For this, we need heap allocation
We already have support for two:
data Ty
= TNumber
| TBoolean
and we could add things like floats or chars, etc
But these are all fixed-length structures!
Unbounded Structures¶
Let’s look at unbounded data structures like lists or trees - we need to put things on the heap
Pairs¶
Let’s add pairs.
Constructing pairs: pair := (e0, e1)
Accessing pairs: p[0], p[1]
- So how do we:
represent pairs in memory
construct pairs in assembly
access pairs in assembly?
Representation¶
For all our previous data types, they were always a single word on the stack or in a register.
This doesn’t work for pairs though.
Pointers¶
We represent a pair as a pointer to a block of 2 adjacent words of memory.

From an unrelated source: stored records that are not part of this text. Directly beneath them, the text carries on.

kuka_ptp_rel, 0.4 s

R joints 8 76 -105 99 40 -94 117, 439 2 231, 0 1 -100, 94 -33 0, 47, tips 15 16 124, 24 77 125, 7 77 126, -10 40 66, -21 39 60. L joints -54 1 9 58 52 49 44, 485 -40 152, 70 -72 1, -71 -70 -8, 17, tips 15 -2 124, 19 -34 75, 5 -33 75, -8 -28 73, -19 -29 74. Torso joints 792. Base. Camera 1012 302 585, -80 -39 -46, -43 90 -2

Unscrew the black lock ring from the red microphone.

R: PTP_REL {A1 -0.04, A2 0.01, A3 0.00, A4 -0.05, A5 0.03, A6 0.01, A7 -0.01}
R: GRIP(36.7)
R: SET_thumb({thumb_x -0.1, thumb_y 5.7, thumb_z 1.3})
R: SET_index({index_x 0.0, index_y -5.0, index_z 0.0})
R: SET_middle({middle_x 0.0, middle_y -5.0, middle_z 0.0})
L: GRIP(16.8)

For example, the structure (1, (2, 3))
is stored on the heap as:
literal 1
pointer a
a: literal 2
literal 3
How do we tell the difference between a number and a pointer?

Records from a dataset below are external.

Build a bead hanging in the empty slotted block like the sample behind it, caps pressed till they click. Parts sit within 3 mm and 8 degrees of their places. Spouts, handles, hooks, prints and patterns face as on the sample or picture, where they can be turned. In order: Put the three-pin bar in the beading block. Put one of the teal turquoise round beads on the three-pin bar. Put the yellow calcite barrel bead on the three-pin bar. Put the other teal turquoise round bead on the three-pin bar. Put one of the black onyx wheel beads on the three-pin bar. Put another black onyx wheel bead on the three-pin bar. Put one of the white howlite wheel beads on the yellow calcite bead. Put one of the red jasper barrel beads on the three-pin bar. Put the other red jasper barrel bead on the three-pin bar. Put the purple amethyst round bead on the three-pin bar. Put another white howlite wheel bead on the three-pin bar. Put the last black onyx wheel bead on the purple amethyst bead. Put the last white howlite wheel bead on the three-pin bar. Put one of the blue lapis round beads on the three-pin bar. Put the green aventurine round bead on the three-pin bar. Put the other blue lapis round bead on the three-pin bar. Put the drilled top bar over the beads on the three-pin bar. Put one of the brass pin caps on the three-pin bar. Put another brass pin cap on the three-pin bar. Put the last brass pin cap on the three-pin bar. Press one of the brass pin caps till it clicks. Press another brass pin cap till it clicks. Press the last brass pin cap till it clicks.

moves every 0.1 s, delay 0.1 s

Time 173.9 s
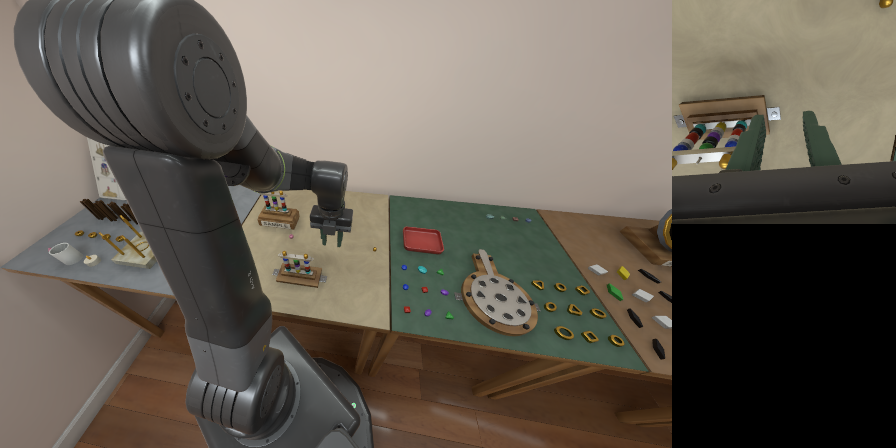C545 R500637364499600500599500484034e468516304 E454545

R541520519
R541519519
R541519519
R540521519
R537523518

- We’ll tag the last 3 bits.
if the LSB is 0, it’s a number
if the 3 LSBs are 111, it’s a bool
if the 3 LSBs are 001, it’s a pointer
This only leaves 29 bits for the address, but if we always allocate in 8-byte chunks, the 3 LSBs don’t matter!
Construction¶
- To construct a pair, we need to:
allocate a 2-word block and get the starting address from eax
copy the first value into
[eax]
, and the second[eax+4]
tag the last bit of eax with 1
The resulting eax is the value of the pair (a pointer).
Also, both elements of a pair need to be immediate. And pointers are immediates!
Allocation¶
The global register esi
keeps track of where the next free block on the heap is
so when we need a new block, we can:
copy
esi
intoeax
set the last bit to 1
increment
esi
by 8 (note: some padding might be required!)

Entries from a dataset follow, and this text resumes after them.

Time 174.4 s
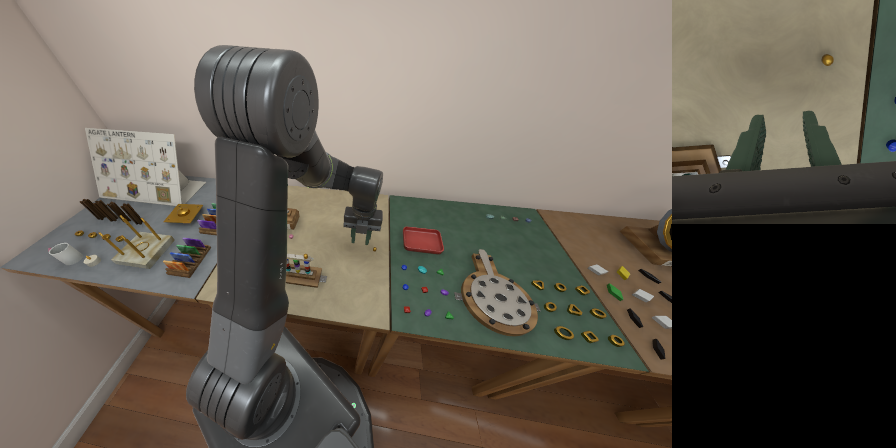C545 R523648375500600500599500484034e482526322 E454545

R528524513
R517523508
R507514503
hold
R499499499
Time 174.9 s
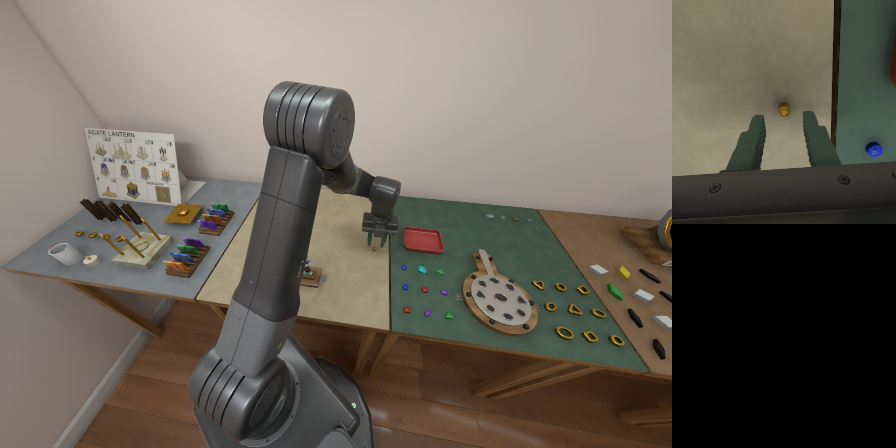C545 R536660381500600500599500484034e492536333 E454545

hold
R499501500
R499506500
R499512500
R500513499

But this means we have no garbage collection!
Example:
let p = (3, (4, 5)),
x = p[0],
y = p[1][0],
z = p[1][1]
in
x + y + z
-- becomes, after ANFing
let anf0 = (4, 5),
p = (3, anf0),
x = p[0]
anf1 = p[1],
y = anf1[0],
z = anf1[1],
anf2 = x + y
in
anf2 + z
-- and the heap becomes
0: 0x8 -- literal 4
4: 0xA -- literal 5
8: 0x6 -- literal 3
c: 0x1 -- pointer to 0x0
-- and the stack (in the in clause)
18: 0xE -- anf2: literal 7
14: 0xA -- z: literal 5
10: 0x8 -- y: literal 4
0c: 0x1 -- anf1: pointer to 0x0
08: 0x6 -- x: literal 3
04: 0x9 -- p: pointer to 0x8
00: 0x1 -- anf0: pointer to 0x0
Accessing¶
To access pair elements (i.e. compile expressions like e[0]
):
check that
e
is an immediate that is a pointerload
e
intoeax
remove the tag bit from
eax
copy the value in
[eax]
(or[eax+4]
for snd) intoeax
Implementation¶
First, in the C runtime, we need to allocate heap space and pass a heap pointer to the assembly.
And also update print()
to print pairs.
int main(int argc, char** argv) {
int* HEAP = calloc(HEAP_SIZE, sizeof(int));
int result = our_code_starts_here(HEAP); // find this param and put it in esi!
print(result);
return 0;
}
// for printing, we need to recursively look until we find a primitive
int isPair(int p) {
return (p & 0x7) == 0x1;
}
void print(int val) {
if (val & 0x00000001 ^ 0x00000001) { // val is a number
printf("%d", val >> 1);
}
else if (val == 0xFFFFFFFF) { // val is true
printf("true");
}
else if (val == 0x7FFFFFFF) { // val is false
printf("false");
}
else if (isPair(val)) {
int* valp = (int*) (val - 1); // extract address
printf("(");
print(*valp); // print first element
printf(", ");
print(*(valp + 1)); // print second element
printf(")");
}
else {
printf("Unknown value: %#010x", val);
}
}
Types¶
data Expr a
= ...
| Pair (Expr a) (Expr a) a
| GetItem (Expr a) Field a
data Field = First | Second
-- dynamic types
data Ty = TNumber | TBoolean | TPair
-- register
data Register
= ...
| ESI
Transforms¶
Now, our code has to:
initialize
esi
construct pairs
access pairs
The latter two are handled by the AST.
Initialize ESI
prelude :: [Instruction]
prelude =
[ IMov (Reg ESI) (RegOffset 4 ESP), -- copy param off stack
IAdd (Reg ESI) (Const 8), -- adjust to ensure 8-byte aligned
IAnd (Reg ESI) (HexConst 0xfffffff8) ]
Construct
type Asm = [Instruction]
compileExpr env (Pair v1 v2)
= pairAlloc -- 1. allocate pair
++ pairCopy First (immArg env v1) -- 2. copy values
++ pairCopy Second (immArg env v2)
++ setTag EAX TPair -- 3. tag pointer
pairAlloc :: Asm
pairAlloc = [ IMov (Reg EAX) (Reg ESI), -- copy free addr into eax
IAdd (Reg ESI) (Const 8) ] -- increment esi by 8
pairCopy :: Field -> Arg -> Asm
pairCopy fld a
= [ IMov (Reg EBX) a,
IMov (pairAddr fld) (Reg EBX) ]
-- the field's slot is either [eax] or [eax+4] depending on whether it's the fst or snd field
pairAddr :: Field -> Arg
pairAddr fld = Sized DWordPtr (RegOffset (4 * fieldOffset) EAX)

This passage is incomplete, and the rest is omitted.